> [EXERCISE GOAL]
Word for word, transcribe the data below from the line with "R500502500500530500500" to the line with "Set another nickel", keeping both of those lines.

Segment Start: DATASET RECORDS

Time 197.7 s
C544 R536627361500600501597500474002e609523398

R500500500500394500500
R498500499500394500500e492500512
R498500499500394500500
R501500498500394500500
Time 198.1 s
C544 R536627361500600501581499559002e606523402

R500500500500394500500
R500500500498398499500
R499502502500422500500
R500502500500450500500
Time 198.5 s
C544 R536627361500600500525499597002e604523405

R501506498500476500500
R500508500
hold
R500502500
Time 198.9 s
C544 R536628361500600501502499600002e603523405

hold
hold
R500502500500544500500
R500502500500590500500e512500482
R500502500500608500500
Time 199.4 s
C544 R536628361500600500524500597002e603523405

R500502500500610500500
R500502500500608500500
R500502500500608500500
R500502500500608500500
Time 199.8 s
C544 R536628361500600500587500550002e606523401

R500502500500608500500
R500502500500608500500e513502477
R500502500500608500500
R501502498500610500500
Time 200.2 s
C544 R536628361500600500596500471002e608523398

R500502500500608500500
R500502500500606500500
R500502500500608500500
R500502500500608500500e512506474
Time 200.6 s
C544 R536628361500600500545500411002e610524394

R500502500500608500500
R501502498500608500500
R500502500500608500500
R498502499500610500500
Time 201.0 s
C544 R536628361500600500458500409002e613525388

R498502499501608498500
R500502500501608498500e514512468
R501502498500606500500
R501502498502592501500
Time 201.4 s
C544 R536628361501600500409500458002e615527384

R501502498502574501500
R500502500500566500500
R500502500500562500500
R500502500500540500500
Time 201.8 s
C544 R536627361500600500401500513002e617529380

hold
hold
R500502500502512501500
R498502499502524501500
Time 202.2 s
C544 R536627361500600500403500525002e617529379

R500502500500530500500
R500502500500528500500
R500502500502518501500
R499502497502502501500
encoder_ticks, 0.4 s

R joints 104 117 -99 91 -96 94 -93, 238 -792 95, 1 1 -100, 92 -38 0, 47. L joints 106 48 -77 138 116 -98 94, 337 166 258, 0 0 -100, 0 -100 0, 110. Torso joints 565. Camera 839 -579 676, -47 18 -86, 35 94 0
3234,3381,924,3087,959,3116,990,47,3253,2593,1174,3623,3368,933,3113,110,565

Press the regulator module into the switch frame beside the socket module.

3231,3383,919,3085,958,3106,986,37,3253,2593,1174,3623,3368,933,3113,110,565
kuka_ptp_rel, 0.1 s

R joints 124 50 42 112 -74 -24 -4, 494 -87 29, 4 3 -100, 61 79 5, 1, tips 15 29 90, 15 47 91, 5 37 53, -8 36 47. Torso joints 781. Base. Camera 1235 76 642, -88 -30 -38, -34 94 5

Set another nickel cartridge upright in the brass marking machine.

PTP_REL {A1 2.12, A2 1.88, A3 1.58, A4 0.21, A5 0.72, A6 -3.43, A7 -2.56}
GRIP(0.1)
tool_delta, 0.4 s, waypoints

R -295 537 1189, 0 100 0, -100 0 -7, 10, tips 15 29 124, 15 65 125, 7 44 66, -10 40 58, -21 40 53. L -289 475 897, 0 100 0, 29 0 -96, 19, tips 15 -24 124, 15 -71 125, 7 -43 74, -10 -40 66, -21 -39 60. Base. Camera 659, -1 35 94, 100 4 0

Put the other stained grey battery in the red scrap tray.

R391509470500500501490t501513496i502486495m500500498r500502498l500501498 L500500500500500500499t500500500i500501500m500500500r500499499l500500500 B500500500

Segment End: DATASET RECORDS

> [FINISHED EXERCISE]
R500502500500530500500
R500502500500528500500
R500502500502518501500
R499502497502502501500
encoder_ticks, 0.4 s

R joints 104 117 -99 91 -96 94 -93, 238 -792 95, 1 1 -100, 92 -38 0, 47. L joints 106 48 -77 138 116 -98 94, 337 166 258, 0 0 -100, 0 -100 0, 110. Torso joints 565. Camera 839 -579 676, -47 18 -86, 35 94 0
3234,3381,924,3087,959,3116,990,47,3253,2593,1174,3623,3368,933,3113,110,565

Press the regulator module into the switch frame beside the socket module.

3231,3383,919,3085,958,3106,986,37,3253,2593,1174,3623,3368,933,3113,110,565
kuka_ptp_rel, 0.1 s

R joints 124 50 42 112 -74 -24 -4, 494 -87 29, 4 3 -100, 61 79 5, 1, tips 15 29 90, 15 47 91, 5 37 53, -8 36 47. Torso joints 781. Base. Camera 1235 76 642, -88 -30 -38, -34 94 5

Set another nickel cartridge upright in the brass marking machine.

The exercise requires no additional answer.